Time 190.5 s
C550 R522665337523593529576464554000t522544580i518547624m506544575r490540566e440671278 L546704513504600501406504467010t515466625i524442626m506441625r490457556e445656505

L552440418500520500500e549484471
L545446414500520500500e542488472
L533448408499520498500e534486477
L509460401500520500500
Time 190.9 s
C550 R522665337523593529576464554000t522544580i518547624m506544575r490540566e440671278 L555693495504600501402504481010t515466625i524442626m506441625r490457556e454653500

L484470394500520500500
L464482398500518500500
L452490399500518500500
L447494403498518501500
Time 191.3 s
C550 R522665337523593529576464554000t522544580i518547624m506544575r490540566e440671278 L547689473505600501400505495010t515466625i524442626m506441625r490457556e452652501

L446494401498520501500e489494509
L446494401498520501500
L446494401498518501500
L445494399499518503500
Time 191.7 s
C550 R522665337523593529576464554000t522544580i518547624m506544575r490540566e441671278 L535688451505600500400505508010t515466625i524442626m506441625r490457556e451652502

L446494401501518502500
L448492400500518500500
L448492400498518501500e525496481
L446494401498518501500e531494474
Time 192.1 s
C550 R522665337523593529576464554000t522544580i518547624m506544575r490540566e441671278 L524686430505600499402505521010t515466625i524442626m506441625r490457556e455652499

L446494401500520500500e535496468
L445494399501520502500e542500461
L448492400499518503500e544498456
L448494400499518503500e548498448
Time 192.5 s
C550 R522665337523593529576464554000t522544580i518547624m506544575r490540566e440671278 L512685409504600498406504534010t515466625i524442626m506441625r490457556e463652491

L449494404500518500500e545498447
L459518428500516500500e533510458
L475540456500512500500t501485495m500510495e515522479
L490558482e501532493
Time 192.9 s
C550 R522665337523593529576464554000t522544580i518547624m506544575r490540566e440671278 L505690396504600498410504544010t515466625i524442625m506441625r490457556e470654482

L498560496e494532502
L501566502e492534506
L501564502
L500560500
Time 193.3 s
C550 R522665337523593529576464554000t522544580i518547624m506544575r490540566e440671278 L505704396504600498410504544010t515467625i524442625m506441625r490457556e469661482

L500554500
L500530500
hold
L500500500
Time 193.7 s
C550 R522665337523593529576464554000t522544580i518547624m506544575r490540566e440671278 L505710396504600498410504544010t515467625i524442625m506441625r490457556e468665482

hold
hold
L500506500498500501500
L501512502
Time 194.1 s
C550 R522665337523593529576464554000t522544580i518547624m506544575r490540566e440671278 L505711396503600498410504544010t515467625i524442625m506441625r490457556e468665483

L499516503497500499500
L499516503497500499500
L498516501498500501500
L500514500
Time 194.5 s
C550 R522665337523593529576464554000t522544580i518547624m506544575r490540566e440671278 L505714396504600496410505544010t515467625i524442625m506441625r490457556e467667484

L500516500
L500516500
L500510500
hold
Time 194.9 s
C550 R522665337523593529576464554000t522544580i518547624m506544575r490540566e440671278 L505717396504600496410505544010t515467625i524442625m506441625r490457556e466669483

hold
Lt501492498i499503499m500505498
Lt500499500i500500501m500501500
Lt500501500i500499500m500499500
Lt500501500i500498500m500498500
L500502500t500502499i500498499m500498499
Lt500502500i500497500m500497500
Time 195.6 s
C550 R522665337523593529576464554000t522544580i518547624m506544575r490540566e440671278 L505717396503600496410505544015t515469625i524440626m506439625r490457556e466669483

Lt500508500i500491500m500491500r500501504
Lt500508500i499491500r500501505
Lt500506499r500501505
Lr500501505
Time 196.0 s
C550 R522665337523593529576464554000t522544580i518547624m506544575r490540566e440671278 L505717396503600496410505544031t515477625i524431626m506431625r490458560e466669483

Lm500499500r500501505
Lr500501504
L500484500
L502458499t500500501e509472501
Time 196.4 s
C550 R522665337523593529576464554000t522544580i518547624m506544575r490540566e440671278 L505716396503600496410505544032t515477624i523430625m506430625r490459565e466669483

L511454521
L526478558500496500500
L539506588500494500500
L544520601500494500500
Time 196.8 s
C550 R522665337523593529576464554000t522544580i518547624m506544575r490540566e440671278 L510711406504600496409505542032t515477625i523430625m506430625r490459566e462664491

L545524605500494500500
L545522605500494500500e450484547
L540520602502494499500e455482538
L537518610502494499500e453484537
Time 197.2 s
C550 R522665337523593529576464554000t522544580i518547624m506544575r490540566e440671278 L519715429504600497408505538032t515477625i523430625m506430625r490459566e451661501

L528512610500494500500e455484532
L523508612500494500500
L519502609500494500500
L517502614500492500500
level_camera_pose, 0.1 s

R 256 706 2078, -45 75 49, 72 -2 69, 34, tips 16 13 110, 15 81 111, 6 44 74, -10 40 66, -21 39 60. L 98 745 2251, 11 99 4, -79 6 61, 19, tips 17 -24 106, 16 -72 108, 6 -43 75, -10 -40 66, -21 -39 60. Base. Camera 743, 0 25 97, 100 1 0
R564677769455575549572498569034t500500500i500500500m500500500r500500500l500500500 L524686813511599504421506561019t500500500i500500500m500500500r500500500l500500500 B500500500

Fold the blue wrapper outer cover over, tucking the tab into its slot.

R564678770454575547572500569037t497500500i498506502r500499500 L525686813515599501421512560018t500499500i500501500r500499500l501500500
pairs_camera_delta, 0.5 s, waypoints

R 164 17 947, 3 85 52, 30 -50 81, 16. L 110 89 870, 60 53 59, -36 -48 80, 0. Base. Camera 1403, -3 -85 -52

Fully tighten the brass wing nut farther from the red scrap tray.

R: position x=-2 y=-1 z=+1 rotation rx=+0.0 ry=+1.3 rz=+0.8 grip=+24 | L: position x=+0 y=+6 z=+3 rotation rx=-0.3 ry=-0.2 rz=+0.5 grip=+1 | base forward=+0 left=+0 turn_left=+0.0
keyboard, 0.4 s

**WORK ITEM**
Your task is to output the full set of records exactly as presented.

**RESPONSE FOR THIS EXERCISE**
Time 190.5 s
C550 R522665337523593529576464554000t522544580i518547624m506544575r490540566e440671278 L546704513504600501406504467010t515466625i524442626m506441625r490457556e445656505

L552440418500520500500e549484471
L545446414500520500500e542488472
L533448408499520498500e534486477
L509460401500520500500
Time 190.9 s
C550 R522665337523593529576464554000t522544580i518547624m506544575r490540566e440671278 L555693495504600501402504481010t515466625i524442626m506441625r490457556e454653500

L484470394500520500500
L464482398500518500500
L452490399500518500500
L447494403498518501500
Time 191.3 s
C550 R522665337523593529576464554000t522544580i518547624m506544575r490540566e440671278 L547689473505600501400505495010t515466625i524442626m506441625r490457556e452652501

L446494401498520501500e489494509
L446494401498520501500
L446494401498518501500
L445494399499518503500
Time 191.7 s
C550 R522665337523593529576464554000t522544580i518547624m506544575r490540566e441671278 L535688451505600500400505508010t515466625i524442626m506441625r490457556e451652502

L446494401501518502500
L448492400500518500500
L448492400498518501500e525496481
L446494401498518501500e531494474
Time 192.1 s
C550 R522665337523593529576464554000t522544580i518547624m506544575r490540566e441671278 L524686430505600499402505521010t515466625i524442626m506441625r490457556e455652499

L446494401500520500500e535496468
L445494399501520502500e542500461
L448492400499518503500e544498456
L448494400499518503500e548498448
Time 192.5 s
C550 R522665337523593529576464554000t522544580i518547624m506544575r490540566e440671278 L512685409504600498406504534010t515466625i524442626m506441625r490457556e463652491

L449494404500518500500e545498447
L459518428500516500500e533510458
L475540456500512500500t501485495m500510495e515522479
L490558482e501532493
Time 192.9 s
C550 R522665337523593529576464554000t522544580i518547624m506544575r490540566e440671278 L505690396504600498410504544010t515466625i524442625m506441625r490457556e470654482

L498560496e494532502
L501566502e492534506
L501564502
L500560500
Time 193.3 s
C550 R522665337523593529576464554000t522544580i518547624m506544575r490540566e440671278 L505704396504600498410504544010t515467625i524442625m506441625r490457556e469661482

L500554500
L500530500
hold
L500500500
Time 193.7 s
C550 R522665337523593529576464554000t522544580i518547624m506544575r490540566e440671278 L505710396504600498410504544010t515467625i524442625m506441625r490457556e468665482

hold
hold
L500506500498500501500
L501512502
Time 194.1 s
C550 R522665337523593529576464554000t522544580i518547624m506544575r490540566e440671278 L505711396503600498410504544010t515467625i524442625m506441625r490457556e468665483

L499516503497500499500
L499516503497500499500
L498516501498500501500
L500514500
Time 194.5 s
C550 R522665337523593529576464554000t522544580i518547624m506544575r490540566e440671278 L505714396504600496410505544010t515467625i524442625m506441625r490457556e467667484

L500516500
L500516500
L500510500
hold
Time 194.9 s
C550 R522665337523593529576464554000t522544580i518547624m506544575r490540566e440671278 L505717396504600496410505544010t515467625i524442625m506441625r490457556e466669483

hold
Lt501492498i499503499m500505498
Lt500499500i500500501m500501500
Lt500501500i500499500m500499500
Lt500501500i500498500m500498500
L500502500t500502499i500498499m500498499
Lt500502500i500497500m500497500
Time 195.6 s
C550 R522665337523593529576464554000t522544580i518547624m506544575r490540566e440671278 L505717396503600496410505544015t515469625i524440626m506439625r490457556e466669483

Lt500508500i500491500m500491500r500501504
Lt500508500i499491500r500501505
Lt500506499r500501505
Lr500501505
Time 196.0 s
C550 R522665337523593529576464554000t522544580i518547624m506544575r490540566e440671278 L505717396503600496410505544031t515477625i524431626m506431625r490458560e466669483

Lm500499500r500501505
Lr500501504
L500484500
L502458499t500500501e509472501
Time 196.4 s
C550 R522665337523593529576464554000t522544580i518547624m506544575r490540566e440671278 L505716396503600496410505544032t515477624i523430625m506430625r490459565e466669483

L511454521
L526478558500496500500
L539506588500494500500
L544520601500494500500
Time 196.8 s
C550 R522665337523593529576464554000t522544580i518547624m506544575r490540566e440671278 L510711406504600496409505542032t515477625i523430625m506430625r490459566e462664491

L545524605500494500500
L545522605500494500500e450484547
L540520602502494499500e455482538
L537518610502494499500e453484537
Time 197.2 s
C550 R522665337523593529576464554000t522544580i518547624m506544575r490540566e440671278 L519715429504600497408505538032t515477625i523430625m506430625r490459566e451661501

L528512610500494500500e455484532
L523508612500494500500
L519502609500494500500
L517502614500492500500
level_camera_pose, 0.1 s

R 256 706 2078, -45 75 49, 72 -2 69, 34, tips 16 13 110, 15 81 111, 6 44 74, -10 40 66, -21 39 60. L 98 745 2251, 11 99 4, -79 6 61, 19, tips 17 -24 106, 16 -72 108, 6 -43 75, -10 -40 66, -21 -39 60. Base. Camera 743, 0 25 97, 100 1 0
R564677769455575549572498569034t500500500i500500500m500500500r500500500l500500500 L524686813511599504421506561019t500500500i500500500m500500500r500500500l500500500 B500500500

Fold the blue wrapper outer cover over, tucking the tab into its slot.

R564678770454575547572500569037t497500500i498506502r500499500 L525686813515599501421512560018t500499500i500501500r500499500l501500500
pairs_camera_delta, 0.5 s, waypoints

R 164 17 947, 3 85 52, 30 -50 81, 16. L 110 89 870, 60 53 59, -36 -48 80, 0. Base. Camera 1403, -3 -85 -52

Fully tighten the brass wing nut farther from the red scrap tray.

R: position x=-2 y=-1 z=+1 rotation rx=+0.0 ry=+1.3 rz=+0.8 grip=+24 | L: position x=+0 y=+6 z=+3 rotation rx=-0.3 ry=-0.2 rz=+0.5 grip=+1 | base forward=+0 left=+0 turn_left=+0.0
keyboard, 0.4 s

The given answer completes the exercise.